Here's a few screenshots showing some work from the current refactor of the FireStorm Renderer.
The first two images just show per-pixel (phong) lighting being applied to a 3D textured cube, and rendered courtesy of a regular forwards-rendering setup, with support for a single pass per light.
Here's another view
The third image shows work on the Deferred Lighting pipeline, and is far more interesting to me.
Tex 1 is an input texture being applied to the geometry. The ''geompass' shader writes to three output color textures (2,3 and 4) and also writes to one depth texture (5 - it's quite faint, but it's there)
Tex 2 holds the WorldSpace Position of the 3D surfaces as determined at each pixel.
If
we had a software raycaster that was casting 3D rays from each pixel on
the near plane of the camera's view frustum until they hit some surface
in the world, the position of each intersection point of a cast ray
with the world surfaces is what we're recording per pixel, and doing so
with no raycasting.

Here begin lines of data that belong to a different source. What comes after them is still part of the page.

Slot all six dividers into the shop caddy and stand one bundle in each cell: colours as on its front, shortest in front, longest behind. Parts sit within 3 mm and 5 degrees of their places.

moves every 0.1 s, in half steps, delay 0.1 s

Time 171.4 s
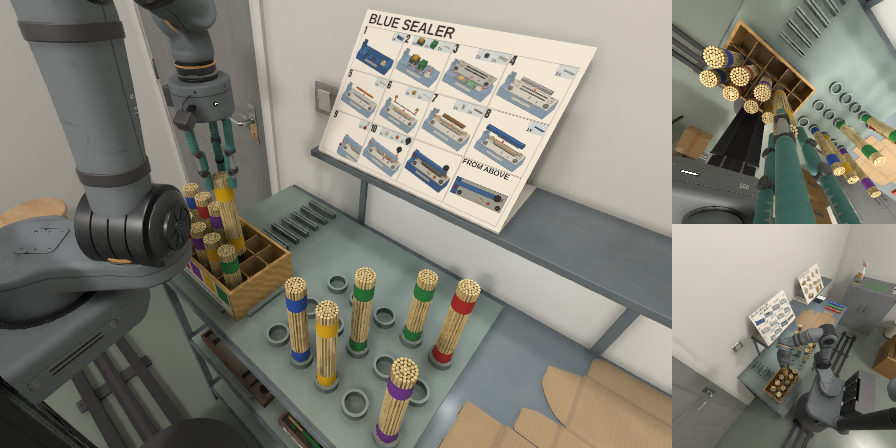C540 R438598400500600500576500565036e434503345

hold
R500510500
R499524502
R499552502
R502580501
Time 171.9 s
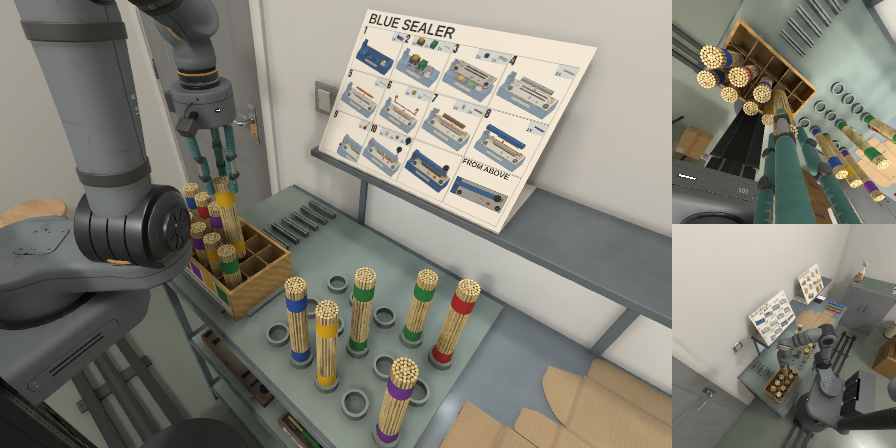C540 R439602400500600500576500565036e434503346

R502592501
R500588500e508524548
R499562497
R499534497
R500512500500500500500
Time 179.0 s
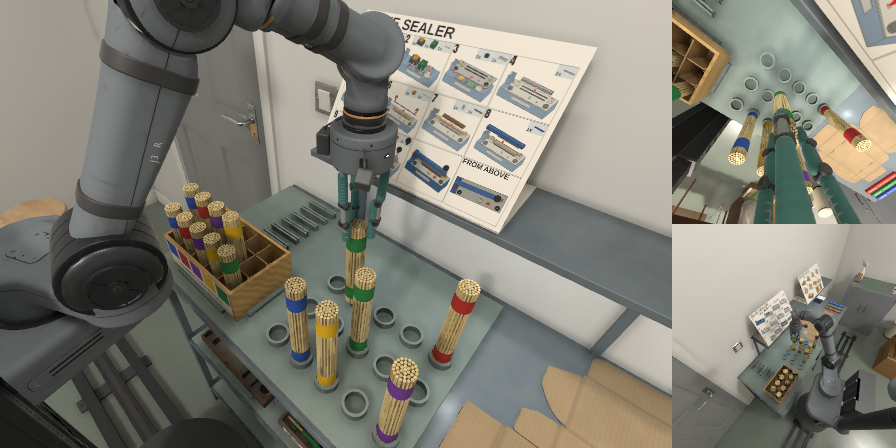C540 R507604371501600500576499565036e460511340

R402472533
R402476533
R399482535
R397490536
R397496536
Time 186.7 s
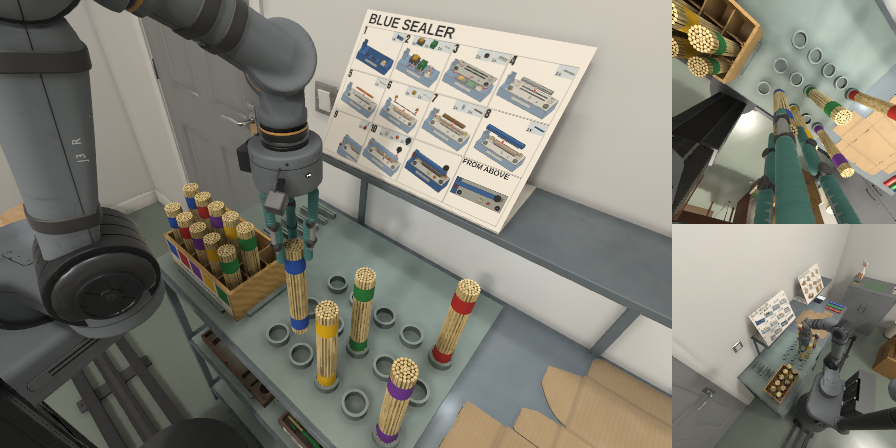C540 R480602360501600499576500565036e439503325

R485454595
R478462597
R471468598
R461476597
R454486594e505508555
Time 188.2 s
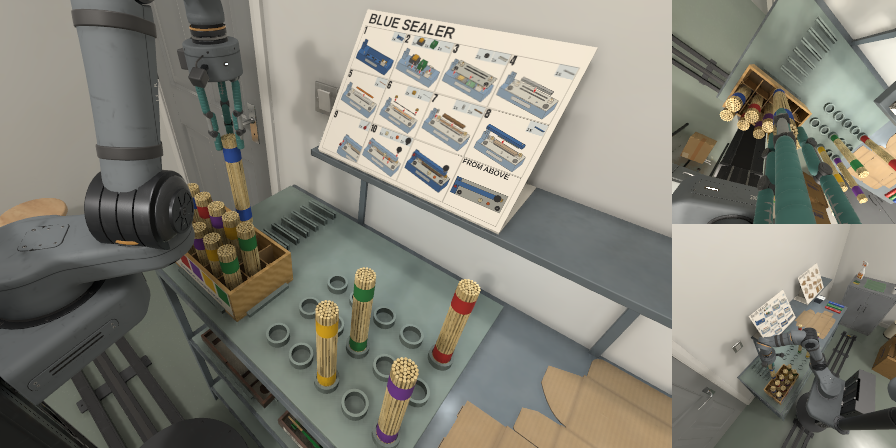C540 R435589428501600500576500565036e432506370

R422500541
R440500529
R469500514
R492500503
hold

The operation is laughably cheap in the geompass
fragment shader.
Tex 3 is our regular diffuse texture output, that we'd get from forward-rendering with no lighting.
It carries the texture detail for all the objects in our scene for the current frame.
Tex 4 is similar to Tex2 - but it holds per-pixel WorldSpace Surface Normals, instead of Surface Position.
Tex 5 is a Depth Texture - it's capturing depth info just like the regular depthmap, but in the form of a texture, so it can be read back in another shader pass, where the data from these textures is read back in and the final lighting calculation is performed per pixel.
Tex 6 is waiting to capture the final results of the per-pixel lighting (baking) pass.